I’ve been struggling with this one…

I modeled it after func map from Listing 21.8, but it won’t compile. I looked back at Closure documentation but that didn’t help either.

So I’m stuck.

func filter<Element>(_ element: (Element) -> Bool) -> Stack<Element> {
        var filteredElements = [Bool]()
        for item in items {
            if element == true { // since this throws a compile error, what property or attribute of Element can I use to return true?
                filteredElements.append(element(item)) // compile error here too: Cannot convert value of type 'Element' (generic parameter of generic struct 'GenericStack') to expected argument type 'Element' (generic parameter of instance method 'filter(_:)')
            }
        }
        return Stack<Element>(items: filteredElements) // compile error: Cannot convert value of type '[Bool]' to expected argument type '[Element]'
        
    }

I tried a different way, but not getting anywhere near the right solution:

// bronze challenge - create a filter(_:) method
    func filter<Bool>(element: (Element) -> Bool) -> Stack<Element> {
        var filteredElements = [Element]()
        for item in items where element(item) { // error message here: Cannot convert value of type 'Bool' to expected condition type 'Swift.Bool'
            filteredElements.append(element(item))
        }
        return Stack<Element>(items: filteredElements)
    }

You’re getting closer. First, filter doesn’t need anything in angle brackets, so lose the <Bool>. Second, you don’t want to put the value returned by the closure into filteredElements, you want to put item in there. Remember, the end result should be another stack of Elements, not a stack of Bools.
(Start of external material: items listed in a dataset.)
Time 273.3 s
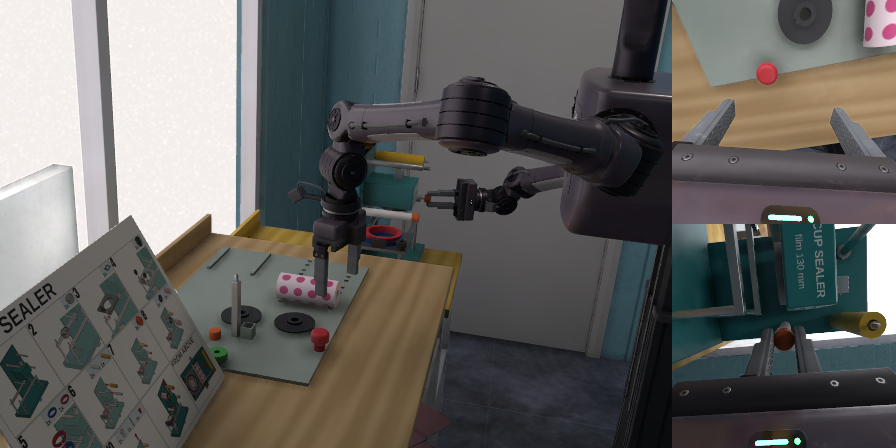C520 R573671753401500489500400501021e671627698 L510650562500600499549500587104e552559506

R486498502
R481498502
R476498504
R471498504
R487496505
Here was my first solution
func filter(_ f: (Element) -> Bool) -> Stack<Element> {
    var filtered_stack = Stack<Element>()
    for item in items where f(item) {
        filtered_stack.push(item)
    }
    return filtered_stack
}
Here's an even simpler one after a few minutes of thinking about it
func filter(_ f: (Element) -> Bool) -> Stack<Element>
{
    return Stack<Element>(items: items.filter(f))
}
1 Like

Thank you for sharing those nuggets, but I like the first one better because it is easier to deal with in the debugger.
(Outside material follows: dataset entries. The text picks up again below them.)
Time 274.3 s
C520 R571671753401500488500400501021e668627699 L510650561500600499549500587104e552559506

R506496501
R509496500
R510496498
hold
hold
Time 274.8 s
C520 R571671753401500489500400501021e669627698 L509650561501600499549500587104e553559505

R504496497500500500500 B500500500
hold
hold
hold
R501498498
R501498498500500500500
True, but it’s re-inventing the wheel. I think that’s the real insight you’re supposed to take away from this exercise.

Thanks, @JonAult

Without looking at your solutions, I got this to build without error:

    func filter(element: (Element) -> Bool) -> Stack<Element> {
        var filteredElements = [Element]()
        for item in items where element(item) {
            filteredElements.append(item)
        }
        return Stack<Element>(items: filteredElements)
    }

Now, I don’t know what the correct argument to input when calling it:

// testing my filter function
var boolStack = Stack<Bool>()
boolStack.push(true)
boolStack.push(false)
boolStack.push(true)

var trueStack = boolStack.filter(true) // compile error here: Cannot convert value of type 'Bool' to expected argument type '(Bool) throws -> Bool'
print(trueStack)

Am I supposed to filter one stack of values by checking whether they’re in another stack of values?

You need to pass in a closure, a function that will evaluate an item on the stack & decide whether it should be included in the filtered list. For example, if you have a stack of Strings, you can filter out anything that doesn’t start with an upper case letter:

stringStack = Stack(items: ["One", "two", "3", "Four"])
var uppercaseStack = stringStack.filter { $0[$0.startIndex].isUppercase }
print(uppercaseStack)   // prints ["One", "Four"]
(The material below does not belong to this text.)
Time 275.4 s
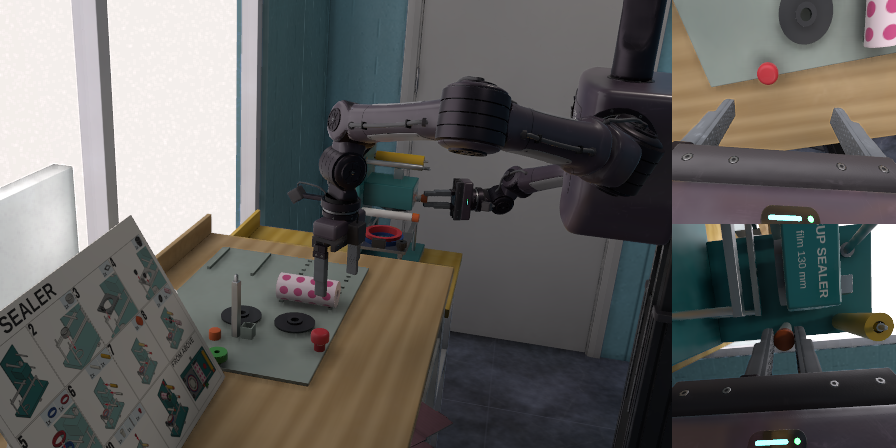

Refer back to Chapter 13 if you need to refresh your memory on closures.

I think I have it now…

var stringStack = Stack<String>()
stringStack.push("this is a string")
stringStack.push("this is another!")
stringStack.push("742")
stringStack.push("Trip")
stringStack.push("sdfjawoeifasdoifhwe")

let filteredStack = stringStack.filter(element: {$0.count < 5})

print(filteredStack) // yields Stack<String>(items: ["742", "Trip"])